Every few days, Chwan runs his men through different reaction drills, in which his Marines respond to a notional crisis: an intruder inside the controlled area of the embassy, or a hostage situation. Chwan takes his Marines through each scenario, adding new challenges to heighten the realism. The Marines already know much of the inside of the building and use code names to refer to each area on personal radios with built-in microphones, a rig not unlike those used by the Secret Service or the CIA.

But the more practice, the better. Chwan suited his men up in full battle gear and told them there was an intruder in one of the diplomatic offices upstairs. The gunny watched for them to take a point at the right time, switch from one weapon to another when it’s necessary and pay attention to where their weapon muzzles were pointed.

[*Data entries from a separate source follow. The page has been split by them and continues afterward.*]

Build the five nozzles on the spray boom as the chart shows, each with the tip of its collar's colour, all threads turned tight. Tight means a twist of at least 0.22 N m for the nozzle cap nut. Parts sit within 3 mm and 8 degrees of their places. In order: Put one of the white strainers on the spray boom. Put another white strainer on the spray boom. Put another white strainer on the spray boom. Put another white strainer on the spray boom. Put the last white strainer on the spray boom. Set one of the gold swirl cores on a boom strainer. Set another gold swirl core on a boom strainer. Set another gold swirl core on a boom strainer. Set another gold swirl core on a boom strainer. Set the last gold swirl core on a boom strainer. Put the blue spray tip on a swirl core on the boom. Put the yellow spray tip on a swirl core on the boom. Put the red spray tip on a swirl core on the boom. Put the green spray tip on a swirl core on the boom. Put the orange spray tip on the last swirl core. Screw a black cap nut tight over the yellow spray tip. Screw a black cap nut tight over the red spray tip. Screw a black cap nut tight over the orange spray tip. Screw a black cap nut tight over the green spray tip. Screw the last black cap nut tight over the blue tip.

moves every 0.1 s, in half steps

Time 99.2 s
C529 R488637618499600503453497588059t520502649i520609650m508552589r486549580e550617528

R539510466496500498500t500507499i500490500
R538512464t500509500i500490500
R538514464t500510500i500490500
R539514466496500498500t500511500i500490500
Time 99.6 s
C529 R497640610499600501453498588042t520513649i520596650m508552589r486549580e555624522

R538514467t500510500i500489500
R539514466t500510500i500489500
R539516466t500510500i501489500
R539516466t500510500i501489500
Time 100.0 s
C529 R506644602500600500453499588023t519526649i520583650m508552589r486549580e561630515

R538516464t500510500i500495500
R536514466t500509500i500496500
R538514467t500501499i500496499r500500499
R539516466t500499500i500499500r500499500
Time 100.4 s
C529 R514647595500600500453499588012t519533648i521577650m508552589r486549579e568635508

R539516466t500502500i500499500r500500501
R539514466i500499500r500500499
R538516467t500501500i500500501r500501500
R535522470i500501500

He helped the men choreograph each move as they stepped through the rooms looking for the “intruder.” The men lined up to form a stack team and moved out, following each other closely through the darkened offices before fanning out to find the intruder — in this case a visitor hiding behind a desk.

“They know exactly where to go, what they’re doing,” Chwan said as he watched another stack team move down a marble stairway onto the embassy’s main floor.

The exercises are done at night to avoid scaring the State Department employees who work there, but they’ll typically run into someone who is angered by their late-night exercises.

“It doesn’t go over too well with the people who work late,” said Chwan, acknowledging that security comes before diplomacy. “I apologize the next day.”